Helping the Little Guy

Animals often compete with one another for food, but sometimes their actions can actually help other animals (Image Credit: Dennis Jarvis, CC BY-SA 3.0, Image Cropped)
Food and habitat provisions jointly determine competitive and facilitative interactions among distantly related herbivores (2019) Pan et al., Ecology Letters, https://doi.org/10.1111/1365-2435.13456
The Crux
Community structure, or the makeup of species within a given habitat, is largely determined by the interactions between the organisms that feed on plants. As such, the effects that different herbivores have on one another may impact how they feed, which would then feed back into which plants that are consumed, which would impact community structure. When one herbivore has a positive effect on the feeding of another, this is called facilitation.
Classically, facilitation has been studied as a one-way interaction (Species A facilitating Species B), but this ignores the reality of natural systems, where any interaction between species has the potential to act both ways. Today’s study investigated three different herbivores to investigate how they may interact with and/or facilitate one another.
What They Did
As their herbivores, the researchers used three animals from the Tibetan Plateau: yak (Bos grunniens), Tibetan sheep (Ovis aries), and tussock moth caterpillars (Gynaephora alpherakii). All of these animals have lived on the Tibetan Plateau and coevolved for thousands of years, making them ideal organisms to investigate the interactions and potential facilitation among herbivores. Yak and caterpillars both prefer to eat sedge, the dominant plant species in the community, and were predicted to compete. The sheep prefer to eat forbs (forbs are plants that are not woody or grass-like), which are normally outgrown by the sedge. The caterpillars likely facilitate the sheep, by eating the sedge, which releases the forbs from competition and allows them to grow more, giving the sheep more forbs to eat.

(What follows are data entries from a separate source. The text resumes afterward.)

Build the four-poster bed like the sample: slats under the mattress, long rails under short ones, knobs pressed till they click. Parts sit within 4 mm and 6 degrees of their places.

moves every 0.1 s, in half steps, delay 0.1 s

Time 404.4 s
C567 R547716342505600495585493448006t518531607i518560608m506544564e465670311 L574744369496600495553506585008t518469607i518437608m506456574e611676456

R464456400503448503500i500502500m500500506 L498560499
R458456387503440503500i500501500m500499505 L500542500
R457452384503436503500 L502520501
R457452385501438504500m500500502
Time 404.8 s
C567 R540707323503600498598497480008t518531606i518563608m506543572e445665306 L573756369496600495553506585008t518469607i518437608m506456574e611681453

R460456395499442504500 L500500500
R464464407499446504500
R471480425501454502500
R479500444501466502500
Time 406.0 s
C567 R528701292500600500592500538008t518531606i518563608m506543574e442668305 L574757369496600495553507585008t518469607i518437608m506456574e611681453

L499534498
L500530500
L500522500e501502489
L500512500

The authors set up 9 experimental plots and used three treatments; yak and caterpillar grazed, sheep and caterpillar grazed, and caterpillars only. Within each of these 9 plots, the authors sprayed a small area with pesticides to remove caterpillars without harming the plants. These combinations allowed the authors to tease apart the effects that the organisms had on one another and the plants. The authors then measured which plant each herbivore preferred, as well as how much of each they ate.

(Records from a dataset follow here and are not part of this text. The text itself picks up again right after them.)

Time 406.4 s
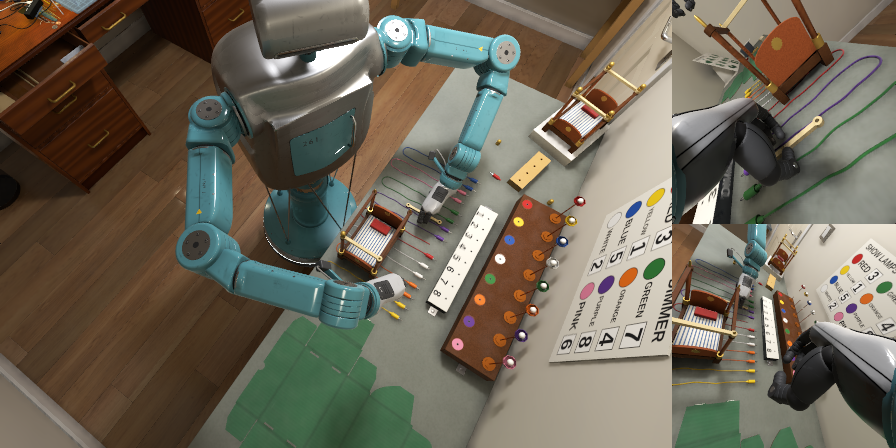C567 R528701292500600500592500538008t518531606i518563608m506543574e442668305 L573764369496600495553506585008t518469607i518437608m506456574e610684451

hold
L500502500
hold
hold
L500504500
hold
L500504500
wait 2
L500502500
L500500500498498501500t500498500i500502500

Did You Know: Indirect Effects
When we think of the effects that one organism has on another, we tend to think of direct effects, meaning that it is an interaction between two organisms. An example of a direct effect in this study would be the yak reducing the density of the sedge by eating it. Indirect effects, on the other hand, are those in which one organism interacts indirectly with another via a third organism. An example from this study would be the feeding of yaks increasing the densities of caterpillars. This is an indirect effect, because the yak eating the sedge allows other plants to grow more than they normally would (because the sedge would out-compete them). The caterpillars prefer these other plants to live on, so when these plants grow more as a result of the yaks eating sedge, the caterpillar population can increase.
What They Found
Yak and caterpillars did in fact prefer the dominant sedge, while the sheep preferred the forbs. The presence of the larger herbivores (yak and sheep) actually increased the densities of caterpillars. The presence of caterpillars increased the foraging rate of sheep, but it decreased the rate of foraging for yak. The larger herbivores changed the habitat that the caterpillars lived on, facilitating an increase in available food, while the caterpillars consumption of sedge facilitated sheep (by allowing the forbs to grow more) but competed with yak because they ate the same food.

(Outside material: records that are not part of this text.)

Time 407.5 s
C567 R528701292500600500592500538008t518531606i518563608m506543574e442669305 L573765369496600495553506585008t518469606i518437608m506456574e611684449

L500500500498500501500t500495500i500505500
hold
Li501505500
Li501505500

The Tibetan Plateau, home of the yak, sheep, and caterpillars used in this study (Image credit: Jochen Westermann, CC BY 2.0).
Problems
The authors in the study only ran the experiment for ~1 year. While this was enough time to get an idea of what the different herbivores ate, it is only representative of a single season. The results they found may have been a fluke, and the patterns may be completely different over a longer time frame. I know I sound like a broken record, but these complicated ecological processes are just that, complicated, and it takes a LOT of work to understand them.
So What?
This study has shown that facilitative effects of herbivores go in both directions, confirming the need to consider both sides of the interaction. One of the difficulties in science is that experiments need to have strict controls and methodologies to ensure that confounding variables aren’t affecting the results. As a consequence, studies may only consider one part of the whole picture, and studies like today’s are perfect illustrations of why we need to investigate all aspects of ecology.